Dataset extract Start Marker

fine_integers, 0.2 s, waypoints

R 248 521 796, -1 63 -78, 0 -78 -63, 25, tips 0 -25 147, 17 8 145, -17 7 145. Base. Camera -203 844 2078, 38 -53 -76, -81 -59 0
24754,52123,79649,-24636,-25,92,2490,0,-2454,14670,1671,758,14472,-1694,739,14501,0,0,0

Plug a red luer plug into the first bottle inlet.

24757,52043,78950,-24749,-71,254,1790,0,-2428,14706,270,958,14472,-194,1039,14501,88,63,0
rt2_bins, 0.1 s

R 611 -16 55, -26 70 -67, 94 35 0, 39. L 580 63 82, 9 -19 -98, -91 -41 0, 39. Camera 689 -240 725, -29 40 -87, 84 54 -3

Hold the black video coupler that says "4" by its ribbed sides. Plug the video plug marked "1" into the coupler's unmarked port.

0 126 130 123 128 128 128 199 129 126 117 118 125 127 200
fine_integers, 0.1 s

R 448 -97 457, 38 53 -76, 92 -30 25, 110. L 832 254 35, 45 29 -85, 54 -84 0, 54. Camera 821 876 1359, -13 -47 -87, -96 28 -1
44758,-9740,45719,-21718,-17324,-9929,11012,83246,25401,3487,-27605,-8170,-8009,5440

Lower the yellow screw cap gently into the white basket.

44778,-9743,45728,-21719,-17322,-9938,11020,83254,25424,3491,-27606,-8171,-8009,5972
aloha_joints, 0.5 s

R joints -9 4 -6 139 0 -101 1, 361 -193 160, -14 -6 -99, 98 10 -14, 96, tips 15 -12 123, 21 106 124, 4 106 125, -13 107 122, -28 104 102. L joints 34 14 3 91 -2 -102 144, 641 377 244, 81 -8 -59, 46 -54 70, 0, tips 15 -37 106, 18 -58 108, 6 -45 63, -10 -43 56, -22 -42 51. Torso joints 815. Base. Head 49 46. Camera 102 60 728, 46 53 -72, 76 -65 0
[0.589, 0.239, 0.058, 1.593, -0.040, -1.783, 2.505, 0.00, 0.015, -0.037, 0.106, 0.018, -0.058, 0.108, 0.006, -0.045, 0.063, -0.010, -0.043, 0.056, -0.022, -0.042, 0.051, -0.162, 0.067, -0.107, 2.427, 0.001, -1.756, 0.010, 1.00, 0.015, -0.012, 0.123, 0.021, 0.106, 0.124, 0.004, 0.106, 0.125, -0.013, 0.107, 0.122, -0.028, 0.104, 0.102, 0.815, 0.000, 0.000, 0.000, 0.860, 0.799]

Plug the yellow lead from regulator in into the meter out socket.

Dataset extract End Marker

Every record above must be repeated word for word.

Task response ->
fine_integers, 0.2 s, waypoints

R 248 521 796, -1 63 -78, 0 -78 -63, 25, tips 0 -25 147, 17 8 145, -17 7 145. Base. Camera -203 844 2078, 38 -53 -76, -81 -59 0
24754,52123,79649,-24636,-25,92,2490,0,-2454,14670,1671,758,14472,-1694,739,14501,0,0,0

Plug a red luer plug into the first bottle inlet.

24757,52043,78950,-24749,-71,254,1790,0,-2428,14706,270,958,14472,-194,1039,14501,88,63,0
rt2_bins, 0.1 s

R 611 -16 55, -26 70 -67, 94 35 0, 39. L 580 63 82, 9 -19 -98, -91 -41 0, 39. Camera 689 -240 725, -29 40 -87, 84 54 -3

Hold the black video coupler that says "4" by its ribbed sides. Plug the video plug marked "1" into the coupler's unmarked port.

0 126 130 123 128 128 128 199 129 126 117 118 125 127 200
fine_integers, 0.1 s

R 448 -97 457, 38 53 -76, 92 -30 25, 110. L 832 254 35, 45 29 -85, 54 -84 0, 54. Camera 821 876 1359, -13 -47 -87, -96 28 -1
44758,-9740,45719,-21718,-17324,-9929,11012,83246,25401,3487,-27605,-8170,-8009,5440

Lower the yellow screw cap gently into the white basket.

44778,-9743,45728,-21719,-17322,-9938,11020,83254,25424,3491,-27606,-8171,-8009,5972
aloha_joints, 0.5 s

R joints -9 4 -6 139 0 -101 1, 361 -193 160, -14 -6 -99, 98 10 -14, 96, tips 15 -12 123, 21 106 124, 4 106 125, -13 107 122, -28 104 102. L joints 34 14 3 91 -2 -102 144, 641 377 244, 81 -8 -59, 46 -54 70, 0, tips 15 -37 106, 18 -58 108, 6 -45 63, -10 -43 56, -22 -42 51. Torso joints 815. Base. Head 49 46. Camera 102 60 728, 46 53 -72, 76 -65 0
[0.589, 0.239, 0.058, 1.593, -0.040, -1.783, 2.505, 0.00, 0.015, -0.037, 0.106, 0.018, -0.058, 0.108, 0.006, -0.045, 0.063, -0.010, -0.043, 0.056, -0.022, -0.042, 0.051, -0.162, 0.067, -0.107, 2.427, 0.001, -1.756, 0.010, 1.00, 0.015, -0.012, 0.123, 0.021, 0.106, 0.124, 0.004, 0.106, 0.125, -0.013, 0.107, 0.122, -0.028, 0.104, 0.102, 0.815, 0.000, 0.000, 0.000, 0.860, 0.799]

Plug the yellow lead from regulator in into the meter out socket.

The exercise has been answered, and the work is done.